This holiday season, many local retailers will continue reaching out to shoppers where they live — and via Twitter feeds, where they work, play or pick up grocercies.

Twitter is a free “micro-blogging” service that allows users to send bite-sized info blasts to subscribers, more commonly (or ominously, depending on your perspective) referred to as “followers.” Tweets can be sent or received via computers or smartphones.

Spurred by breathless media coverage and celebrity adopters like actor Ashton Kutcher and NBA player Shaquille O’Neal, Twitter has enjoyed exponential growth. According to eMarketer, more than 18 million American adults will have used the service this year, compared to 6 million users last year.

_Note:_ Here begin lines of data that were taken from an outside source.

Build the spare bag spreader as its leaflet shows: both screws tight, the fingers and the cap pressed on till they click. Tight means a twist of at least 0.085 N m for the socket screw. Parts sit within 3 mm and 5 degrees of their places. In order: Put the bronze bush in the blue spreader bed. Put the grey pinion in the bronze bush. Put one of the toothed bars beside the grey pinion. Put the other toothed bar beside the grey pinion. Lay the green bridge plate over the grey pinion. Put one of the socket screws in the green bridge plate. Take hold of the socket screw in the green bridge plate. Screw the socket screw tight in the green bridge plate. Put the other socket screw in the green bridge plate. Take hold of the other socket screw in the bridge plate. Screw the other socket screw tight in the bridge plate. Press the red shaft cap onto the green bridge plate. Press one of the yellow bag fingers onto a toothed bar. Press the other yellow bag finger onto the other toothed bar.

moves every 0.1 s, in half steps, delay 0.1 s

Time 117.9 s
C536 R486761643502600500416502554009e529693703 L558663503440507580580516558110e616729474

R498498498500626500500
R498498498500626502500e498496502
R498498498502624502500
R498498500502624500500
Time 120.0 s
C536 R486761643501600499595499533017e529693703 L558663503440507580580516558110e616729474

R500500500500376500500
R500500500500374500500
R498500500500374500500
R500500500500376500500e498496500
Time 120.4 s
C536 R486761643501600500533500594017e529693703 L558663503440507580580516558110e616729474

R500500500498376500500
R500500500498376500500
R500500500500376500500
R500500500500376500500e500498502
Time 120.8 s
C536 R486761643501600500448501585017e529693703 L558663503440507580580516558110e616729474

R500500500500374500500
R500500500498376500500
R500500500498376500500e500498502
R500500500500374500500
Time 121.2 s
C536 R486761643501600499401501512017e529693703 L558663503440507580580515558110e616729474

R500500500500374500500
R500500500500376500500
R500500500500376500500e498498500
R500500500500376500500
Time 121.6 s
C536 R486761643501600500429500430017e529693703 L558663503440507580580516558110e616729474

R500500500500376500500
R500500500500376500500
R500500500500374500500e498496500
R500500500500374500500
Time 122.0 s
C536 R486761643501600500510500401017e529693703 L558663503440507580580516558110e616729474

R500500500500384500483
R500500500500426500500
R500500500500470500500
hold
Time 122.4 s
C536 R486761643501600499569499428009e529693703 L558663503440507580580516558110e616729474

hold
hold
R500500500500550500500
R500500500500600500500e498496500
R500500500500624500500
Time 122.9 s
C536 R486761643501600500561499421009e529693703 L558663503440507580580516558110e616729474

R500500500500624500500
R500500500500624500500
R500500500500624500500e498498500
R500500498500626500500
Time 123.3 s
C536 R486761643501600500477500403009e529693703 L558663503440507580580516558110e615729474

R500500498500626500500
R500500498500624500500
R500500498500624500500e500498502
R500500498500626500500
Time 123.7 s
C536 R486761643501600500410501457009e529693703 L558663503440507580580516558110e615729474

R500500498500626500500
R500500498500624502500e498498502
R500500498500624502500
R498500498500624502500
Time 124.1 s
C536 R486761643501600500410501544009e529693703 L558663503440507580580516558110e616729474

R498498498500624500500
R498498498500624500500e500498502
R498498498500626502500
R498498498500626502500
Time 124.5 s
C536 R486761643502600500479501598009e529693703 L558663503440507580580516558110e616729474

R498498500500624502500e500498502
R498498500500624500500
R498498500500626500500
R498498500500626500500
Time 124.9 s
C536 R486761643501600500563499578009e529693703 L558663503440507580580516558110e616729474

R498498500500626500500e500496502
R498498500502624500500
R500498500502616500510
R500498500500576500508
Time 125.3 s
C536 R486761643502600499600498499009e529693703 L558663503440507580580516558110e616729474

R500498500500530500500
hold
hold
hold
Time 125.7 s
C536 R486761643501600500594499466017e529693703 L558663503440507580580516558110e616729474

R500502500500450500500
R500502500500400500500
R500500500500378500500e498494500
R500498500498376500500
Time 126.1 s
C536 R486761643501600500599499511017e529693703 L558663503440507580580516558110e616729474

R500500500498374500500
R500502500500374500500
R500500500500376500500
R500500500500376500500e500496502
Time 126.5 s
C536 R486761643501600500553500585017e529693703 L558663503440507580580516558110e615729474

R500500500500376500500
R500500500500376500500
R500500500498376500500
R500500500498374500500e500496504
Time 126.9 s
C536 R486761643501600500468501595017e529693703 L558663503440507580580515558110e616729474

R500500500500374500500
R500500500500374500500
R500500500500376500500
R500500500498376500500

And while reports suggest Twitter’s growth may not be sustainable — up to 60 percent of users quit after one month, Nielsen Online said in April — many local retailers say you have to remember one thing: It works.

And it’s free.

“It is, by far, our best (return on investment),” said Lori Paranjape, a partner in Redo Home & Design in historic Franklin, citing a primary reason it has proven popular with retailers.

Lori immediately began “tweeting” when she joined the business in January, thinking the company might just put a toe in the water. No longer.

“When we get new inventory, we tweet. When we get an interesting new client, we tweet,” Paranjape said. “It’s just how we communicate.”

Paranjape said Redo got multiple clients, whom they had never previously met, via Twitter. When Redo joined A Shopping Soiree, a Franklin fundraiser for several local charities — an invitation they received via Twitter, of course — they tweeted. They’ve tweeted Christmas shopping tips and holiday gift guides.

She doesn’t, however, make the same mistake some retailers do; Paranjape’s advertising button isn’t always on.

“There’s consequences in the Twitter world,” Paranjape said. “It’s not all business.”

It may seem paradoxical. To receive messages via Twitter, you must sign up for them.

But they also want to be entertained, or innocently informed, not just sold to.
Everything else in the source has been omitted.